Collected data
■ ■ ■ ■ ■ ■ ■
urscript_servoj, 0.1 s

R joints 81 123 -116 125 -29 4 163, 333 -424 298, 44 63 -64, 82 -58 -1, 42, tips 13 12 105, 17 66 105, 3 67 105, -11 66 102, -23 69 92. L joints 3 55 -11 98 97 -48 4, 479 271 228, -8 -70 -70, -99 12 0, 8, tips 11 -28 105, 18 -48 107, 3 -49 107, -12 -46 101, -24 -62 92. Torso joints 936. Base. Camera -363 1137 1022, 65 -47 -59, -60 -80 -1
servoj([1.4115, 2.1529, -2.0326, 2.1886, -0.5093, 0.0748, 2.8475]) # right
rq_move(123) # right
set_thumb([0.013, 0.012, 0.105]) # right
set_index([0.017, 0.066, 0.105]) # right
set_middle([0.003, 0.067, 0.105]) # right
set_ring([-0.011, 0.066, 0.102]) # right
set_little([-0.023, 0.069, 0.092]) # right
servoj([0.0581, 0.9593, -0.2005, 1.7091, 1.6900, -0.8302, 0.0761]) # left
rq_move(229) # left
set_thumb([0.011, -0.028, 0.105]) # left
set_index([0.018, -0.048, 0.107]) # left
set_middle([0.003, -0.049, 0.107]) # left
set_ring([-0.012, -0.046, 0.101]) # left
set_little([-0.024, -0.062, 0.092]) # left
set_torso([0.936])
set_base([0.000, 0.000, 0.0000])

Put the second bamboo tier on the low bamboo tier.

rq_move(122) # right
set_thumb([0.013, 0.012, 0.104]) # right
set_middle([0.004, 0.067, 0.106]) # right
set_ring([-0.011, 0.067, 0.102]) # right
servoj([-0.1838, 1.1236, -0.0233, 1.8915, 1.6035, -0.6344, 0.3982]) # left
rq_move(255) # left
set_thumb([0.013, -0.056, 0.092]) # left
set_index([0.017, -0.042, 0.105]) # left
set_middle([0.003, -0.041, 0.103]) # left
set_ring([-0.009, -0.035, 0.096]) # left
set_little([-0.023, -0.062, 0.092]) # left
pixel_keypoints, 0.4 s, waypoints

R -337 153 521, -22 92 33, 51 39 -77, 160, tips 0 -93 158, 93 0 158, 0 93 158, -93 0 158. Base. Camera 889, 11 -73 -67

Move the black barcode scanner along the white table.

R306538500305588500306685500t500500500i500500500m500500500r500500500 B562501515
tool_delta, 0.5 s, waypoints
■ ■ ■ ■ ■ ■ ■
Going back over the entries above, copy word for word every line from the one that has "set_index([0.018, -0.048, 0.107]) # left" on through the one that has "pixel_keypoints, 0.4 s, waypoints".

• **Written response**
set_index([0.018, -0.048, 0.107]) # left
set_middle([0.003, -0.049, 0.107]) # left
set_ring([-0.012, -0.046, 0.101]) # left
set_little([-0.024, -0.062, 0.092]) # left
set_torso([0.936])
set_base([0.000, 0.000, 0.0000])

Put the second bamboo tier on the low bamboo tier.

rq_move(122) # right
set_thumb([0.013, 0.012, 0.104]) # right
set_middle([0.004, 0.067, 0.106]) # right
set_ring([-0.011, 0.067, 0.102]) # right
servoj([-0.1838, 1.1236, -0.0233, 1.8915, 1.6035, -0.6344, 0.3982]) # left
rq_move(255) # left
set_thumb([0.013, -0.056, 0.092]) # left
set_index([0.017, -0.042, 0.105]) # left
set_middle([0.003, -0.041, 0.103]) # left
set_ring([-0.009, -0.035, 0.096]) # left
set_little([-0.023, -0.062, 0.092]) # left
pixel_keypoints, 0.4 s, waypoints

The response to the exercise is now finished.